Indo-Aryan language spoken in India

Bundeli (Devanagari: बुन्देली/बुंदेली) or Bundelkhandi is an Indo-Aryan language spoken in the Bundelkhand region of central India. It belongs to the Central Indo-Aryan languages and is part of the Western Hindi subgroup.

==Classification==
A descendant of the Sauraseni Apabhramsha language, Bundeli was classified under Western Hindi by George Abraham Grierson in his Linguistic Survey of India. Bundeli is also closely related to Braj Bhasha, which was the foremost literary language in north-central India until the nineteenth century.

Like many other Indo-Aryan languages, Bundeli has often been subject to a designation as a dialect, instead of a language. Furthermore, as is the case with other Hindi languages, Bundeli speakers have been conflated with those of Standard Hindi in censuses.

Grierson divided Bundeli into four dialect groups:

- Standard Bundeli, Bundeli, language of Tikamgarh, Lalitpur, Mahoba etc.
- Northeastern Bundeli (closely related to Bagheli)
- Northwestern Bundeli (similar to Braj Bhasha)
- Southern Bundeli (mixed or broken Bundeli with slight influences from Marathi)

==Geographical distribution==

The Bundelkhand region comprises regions of Uttar Pradesh and Madhya Pradesh. Bundeli is spoken in the Gwalior, Ashoknagar, Morena, Bhind, Datia, Shivpuri, Guna, Banda, Hamirpur, Jalaun, Jhansi, Lalitpur, Chitrakoot, Mahoba, Chhatarpur, Panna, Tikamgarh, Sagar, Damoh, Niwari districts.

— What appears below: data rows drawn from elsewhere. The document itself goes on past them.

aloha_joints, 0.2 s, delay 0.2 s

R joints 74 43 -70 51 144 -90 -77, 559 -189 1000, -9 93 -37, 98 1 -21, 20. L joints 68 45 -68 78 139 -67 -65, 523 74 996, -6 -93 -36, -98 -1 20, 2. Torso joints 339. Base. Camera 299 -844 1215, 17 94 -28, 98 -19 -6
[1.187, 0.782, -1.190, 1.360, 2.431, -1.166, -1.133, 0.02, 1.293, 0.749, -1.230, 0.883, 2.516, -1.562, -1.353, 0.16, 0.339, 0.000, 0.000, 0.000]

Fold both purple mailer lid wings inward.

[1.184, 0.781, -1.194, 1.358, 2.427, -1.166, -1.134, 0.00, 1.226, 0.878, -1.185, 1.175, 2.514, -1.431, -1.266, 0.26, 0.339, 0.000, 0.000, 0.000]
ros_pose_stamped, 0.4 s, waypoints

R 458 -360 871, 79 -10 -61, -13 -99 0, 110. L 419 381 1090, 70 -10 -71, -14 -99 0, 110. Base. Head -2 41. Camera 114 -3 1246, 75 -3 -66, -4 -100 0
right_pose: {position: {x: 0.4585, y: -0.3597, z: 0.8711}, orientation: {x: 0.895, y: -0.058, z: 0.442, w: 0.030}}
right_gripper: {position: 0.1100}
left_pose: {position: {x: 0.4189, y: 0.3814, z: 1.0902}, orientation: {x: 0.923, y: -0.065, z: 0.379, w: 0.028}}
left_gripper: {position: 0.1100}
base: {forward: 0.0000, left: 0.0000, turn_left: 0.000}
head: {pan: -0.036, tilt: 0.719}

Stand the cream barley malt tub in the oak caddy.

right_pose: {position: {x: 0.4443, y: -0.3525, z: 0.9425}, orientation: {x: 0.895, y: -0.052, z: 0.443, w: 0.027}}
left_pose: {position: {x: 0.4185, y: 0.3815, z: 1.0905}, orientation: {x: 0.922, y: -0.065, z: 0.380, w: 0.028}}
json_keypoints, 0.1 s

Traditional Folk music (Lokgeet) in Bundeli

==Phonology==

===Consonants===

Phonemes of Bundeli
|  |  | Labial | Dental | Alveolar | Retroflex | Palatal | Velar | Glottal |
| Nasal |  | m |  | n |  |  |  |  |
| Plosive/ Affricate | voiceless | p | t̪ | ts | ʈ |  | k |  |
| voiceless aspirated | pʰ | t̪ʰ | tsʰ | ʈʰ |  | kʰ |  |
| voiced | b | d̪ | dz | ɖ |  | ɡ |  |
| voiced aspirated | bʱ | d̪ʱ | dzʱ | ɖʱ |  | ɡʱ |  |
| Fricative |  |  |  | s |  |  |  | ɦ |
| Flap |  |  |  | ɾ |  |  |  |  |
| Approximant |  | ʋ |  | l |  | j |  |  |

== Grammar ==
Sanskrit final, initial, and surplus medial vowels are frequently lost in ways much common to Hindi.

=== Nouns ===
Two genders - masculine and feminine - are taken by all nouns in Bundeli, indiscriminate of their animacy. Masculine nouns tend to take the a-declension, as do feminine ones, but feminine nouns exhibit more variation in termination, with a number of ī-nouns existing. Masculines also take ē- and ō- declensions "not very rarely". Masculine nouns converted to feminines take the terminations -(ā)ni, -na, -iyā.

The numbers are singular and plural alone.

=== Pronouns ===
Informal forms of address predominate among speakers of Bundelkhandi, owing to their rural location and their use of Hindi forms in formal speech. The first person pronoun is declined below in a table.

|  | First-person singular | First-person plural |
|---|---|---|
| Nom. | maī, hama | hama |
| Agentive | maīnē | hamanē (in ergative past tense exclusively) |
| Obl. | mō- | hama- (with postposition); hamārē (dat.) |
| Gen. and possessive | mōrō (masc. sing.), mōrē (masc. pl.), mōrī (fem.) | hamār- (declined for gender as mōr-) |

== History ==
Early examples of Bundelkhandi literature are the verses of the Alha-Khand epic. It is still preserved by bards in the Banaphari region. The epic is about heroes who lived in the 12th century CE. Formal literary works in Bundeli dates from the reign of Emperor Akbar. Notable figures are the poet Kesab Das of the 16th century, while Padmakar Bhatt and Prajnes wrote several works during the 19th century. Prannath and Lal Kabi, produced many works in Bundeli language at the court of Chhatrasal of Panna.